This confluence of new technologies promises to usher in a new era for the development of high-quality models from multiple rare tumor types. Looking ahead, it will be of great interest whether new online patient engagement strategies can facilitate the acquisition of fresh tumor samples for rare cancer types to further accelerate model generation.

New Functional Screening Tools to Map Rare Cancer Dependencies

Functional experiments using patient-derived models represent an important approach to help interpret the cancer genome with respect to dependencies. In some cases, individual tumors harbor large numbers of somatic mutations (Lawrence et al., 2013), rendering it difficult to determine which mutations enhance fitness during tumor initiation or maintenance. In addition, some mutations are presently challenging to modulate with small molecules, such as those in transcription factor genes or those that have loss-of-function effects. As such, the sequencing of rare cancers may be insufficient to nominate tractable therapeutic targets.

Mapping relationships between the features of rare tumors and their associated dependencies (defined here as genes or proteins required for the viability and/or proliferation of cancer cells) facilitates the identification of candidate therapeutic targets. New technological advances in genetic and small-molecule screening approaches, applied to patient-derived cellular models from rare and common cancers, now enable the generation of such “dependency maps” in a systematic fashion.

Cancer dependency discovery relies on loss-of-function methodologies, which aim to elucidate gene function by means of reducing or eliminating gene expression or protein activity. The development and application of small interfering RNA (siRNA)- and short hairpin RNA (shRNA)-based reagent libraries have permitted transient or stable RNAi in cancer cells at genome scale (Aza-Blanc et al., 2003; Moffat et al., 2006; Root et al., 2006). The recent emergence of clustered regularly inter-spaced short palindromic repeats (CRISPR)/Cas9-based technologies, which mediate gene inactivation (reviewed in Howard et al., 2016), now provide an exciting complementary approach (Wang et al., 2015). The joint application of both RNAi-based and CRISPR/Cas9-based technologies to discover rare cancer dependencies that are technology agnostic is now possible (Hong et al., 2016).

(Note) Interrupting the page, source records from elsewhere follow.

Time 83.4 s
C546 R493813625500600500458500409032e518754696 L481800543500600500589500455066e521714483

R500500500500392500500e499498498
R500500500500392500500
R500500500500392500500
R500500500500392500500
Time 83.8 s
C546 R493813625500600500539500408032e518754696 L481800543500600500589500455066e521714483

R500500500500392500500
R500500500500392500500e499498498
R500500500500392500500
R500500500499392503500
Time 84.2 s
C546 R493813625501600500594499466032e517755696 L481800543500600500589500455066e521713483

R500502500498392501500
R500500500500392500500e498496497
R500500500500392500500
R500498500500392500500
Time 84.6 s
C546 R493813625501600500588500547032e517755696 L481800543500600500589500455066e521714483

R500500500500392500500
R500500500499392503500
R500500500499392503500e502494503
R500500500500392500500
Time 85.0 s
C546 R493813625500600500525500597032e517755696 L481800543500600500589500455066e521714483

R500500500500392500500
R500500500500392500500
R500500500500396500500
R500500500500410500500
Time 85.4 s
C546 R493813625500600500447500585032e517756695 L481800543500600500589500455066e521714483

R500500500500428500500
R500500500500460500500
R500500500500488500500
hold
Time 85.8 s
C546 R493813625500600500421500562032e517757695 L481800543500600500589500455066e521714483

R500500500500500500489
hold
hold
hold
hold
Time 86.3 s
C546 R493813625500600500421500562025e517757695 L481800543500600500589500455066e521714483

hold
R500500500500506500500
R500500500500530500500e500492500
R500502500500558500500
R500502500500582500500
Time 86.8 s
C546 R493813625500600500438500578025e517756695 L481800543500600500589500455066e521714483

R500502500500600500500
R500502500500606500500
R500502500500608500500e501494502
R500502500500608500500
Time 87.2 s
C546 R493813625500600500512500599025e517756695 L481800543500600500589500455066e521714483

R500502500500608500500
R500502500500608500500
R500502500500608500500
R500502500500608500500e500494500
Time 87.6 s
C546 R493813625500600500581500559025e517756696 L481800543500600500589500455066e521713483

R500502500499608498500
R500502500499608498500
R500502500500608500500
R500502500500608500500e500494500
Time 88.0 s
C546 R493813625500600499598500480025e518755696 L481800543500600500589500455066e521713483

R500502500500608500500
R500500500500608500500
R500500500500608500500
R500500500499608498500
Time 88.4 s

New libraries of small molecules are also facilitating the mapping of cancer dependencies. Pioneering efforts to produce small-molecule probes with novel mechanisms of action, such as those mobilized by the launch of the Molecular Libraries Program by the NIH in 2005, have expanded the repertoire of biologically active small molecules available for screening (Austin et al., 2004). In addition, new libraries have been assembled that include thousands of existing, approved drugs, with the potential to be repurposed for a new therapeutic indication (Huang et al., 2011; Corsello et al., 2017). Focused screening libraries may also include small-molecule probes that collectively cover a wide range of targets and cellular processes (Basu et al., 2013; Seashore-Ludlow et al., 2015; Yang et al., 2013).

Notably, small-molecule sensitivity profiling can provide therapeutic and biological insights not achievable with genetic perturbation studies alone. For example, because most small-molecule drugs modulate protein activity, the effects of which may not perfectly mirror those resulting from perturbation of nucleic acids, identifying a cancer dependency via a small-molecule probe can be an important proof of concept for ultimate therapeutic development (Schreiber, 2011). In addition, small molecules enable exploration of protein-protein interactions, alterations in protein stability, and inhibition of protein dimerization (Schreiber et al., 2015).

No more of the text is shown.